Für die Menschen aus Sóller und Umgebung muss es eine Art Wunder gewesen sein: Plötzlich, man schrieb das Jahr 1912, war es möglich, aus dem toten Winkel der Insel schnell in das nur knapp 30 Kilometer südlich gelegene Palma zu gelangen, ohne auf unbequemen Eselskarren mit Ach und Krach hohe Berge überqueren zu müssen, um irgendwann, mit Pech erst am nächsten Tag, in der Inselhauptstadt anzukommen.

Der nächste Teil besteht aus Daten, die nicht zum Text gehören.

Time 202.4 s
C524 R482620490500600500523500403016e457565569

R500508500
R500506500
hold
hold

Man stieg nach dem 16. April – dem Tag der feierlichen Eröffnung – einfach in diese wunderbar modern glänzenden Holzwaggons, und eine bärenstarke Schmalspur-Dampflok zog dieselben mit etwa 30 Stundenkilometern gemächlich, aber stetig über hohe und wohlgeformte Brücken und durch 13 mühevoll in die Felsen des Tramuntana-Gebirges getriebene Tunnel, von denen einer sogar fast drei Kilometer lang ist.

In der ersten Klasse gab´s weiche Sessel. Man wurde von bemützten und mit kleinen Trompeten ausgestatteten Schaffnern betreut, die auf den Dorf-Bahnhöfen mit Hilfe von noch so einer Neuerung – Telefonen – Kontakt zu Kollegen aufnahmen. Auch dass man im Bahnhofs-Restaurant des Orangen-Orts unter Lüstern von Kellnern im Frack bedient wurde, wird in der Region hinter den sieben Bergen für viel Staunen gesorgt haben.

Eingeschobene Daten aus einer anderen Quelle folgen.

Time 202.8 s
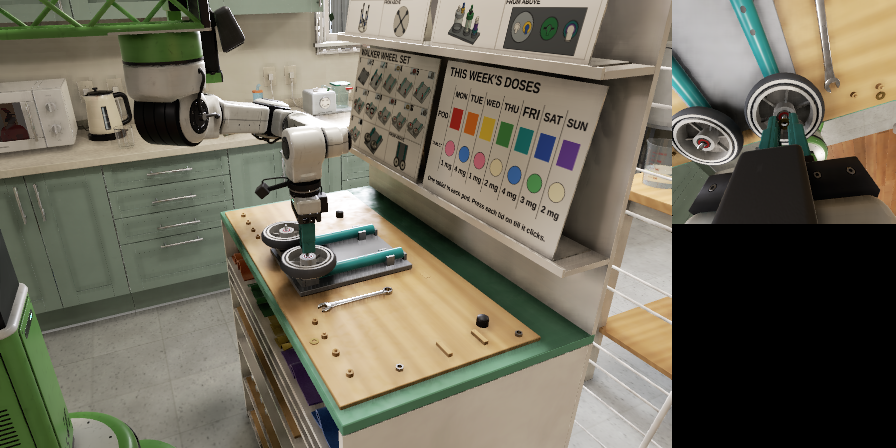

Wobei dieses Wunderwerk der Technik natürlich nicht in fünf Jahren für viel Geld in die Felsen gehauen worden war, um den ­sollerics die Sprache zu verschlagen. Vielmehr ging es den privaten Initiatoren darum, die verderblichen landwirtschaftlichen Produkte aus dem Tal so schnell und günstig wie möglich nach Palma zu schaffen.

Und überhaupt: Eine Eisenbahn war einfach toll, man wollte schließlich mit der Modernisierung mithalten. Es war eine Zeit, in der technischer Fortschritt noch als „kolossal" empfunden wurde. Dass einen Tag vor der Strecken-Eröffnung auf Mallorca die ­„Titanic" mit Mann und Maus im eiskalten Nordatlantik unterging, sorgte zwar für Bestürzung, erschütterte aber den Fortschrittsglauben nicht im Geringsten. Erst recht nicht auf der – verglichen mit Kontinental-Europa – zurückgebliebenen Bauern- und Esel-Insel Mallorca. Was neu war, war gut.

Und so blieb denn auch die Sóller-Bahn jahrelang der letzte Schrei auf der Insel. Sie wurde gehegt und gepflegt, erst recht nach der Elektrifizierung durch die deutsche Firma Siemens-Schuckert im ­Juli 1929. Die Bedeutung des Zugs für die Landwirtschaft geriet allerdings mit der Motorisierung auf den Straßen nach und nach ins Hintertreffen. Immer interessanter als Einnahmequelle wurden dafür die Reisenden, die das ­Gebirgsabenteuer in dem Insel-Zug von Beginn an zu schätzen wussten. Der Stolz auf das ­Erlebnis brachte es auch mit sich, dass die Tickets früher liebevoll in bunt bebilderte „scrapbooks" geklebt wurden.

Im Laufe der Jahrzehnte wurden die Urlauber bekanntlich immer mehr, und mit ihnen stieg auch die entsprechende Nachfrage nach Erlebnis, Flair und Nostalgie. Wo anders konnte man diese perfekte Kombination aus spektakulären Ausblicken in tiefe Täler und faszinierender alter Technik genießen?

Der Sóller-Zug wurde deswegen nicht rüde abgewrackt oder etwa durch seelenlose Schienenbusse ersetzt, sondern sieht heute noch genauso aus wie früher, nur dass die knarrenden Holzbänke nicht mehr für modern, sondern für beglückend urig gehalten werden.

Ausflug und Ausstellung

Der Bahnhof in Palma befindet sich direkt an der Plaça d´Espanya in der C/. Eusebio Estada, 1. Die Hin- und Rückfahrt nach Sóller kostet 17 Euro. Kinder bis drei fahren gratis, Kinder von drei bis sieben zahlen die Hälfte. Weitere Infos unter: www.trendesoller.com.

Noch bis zum 6. Mai ist im Museum Can Prunera (C/. Lluna, 90) in Sóller eine Ausstellung zur Geschichte des Zuges anlässlich des 100-jährigen Jubiläums zu sehen.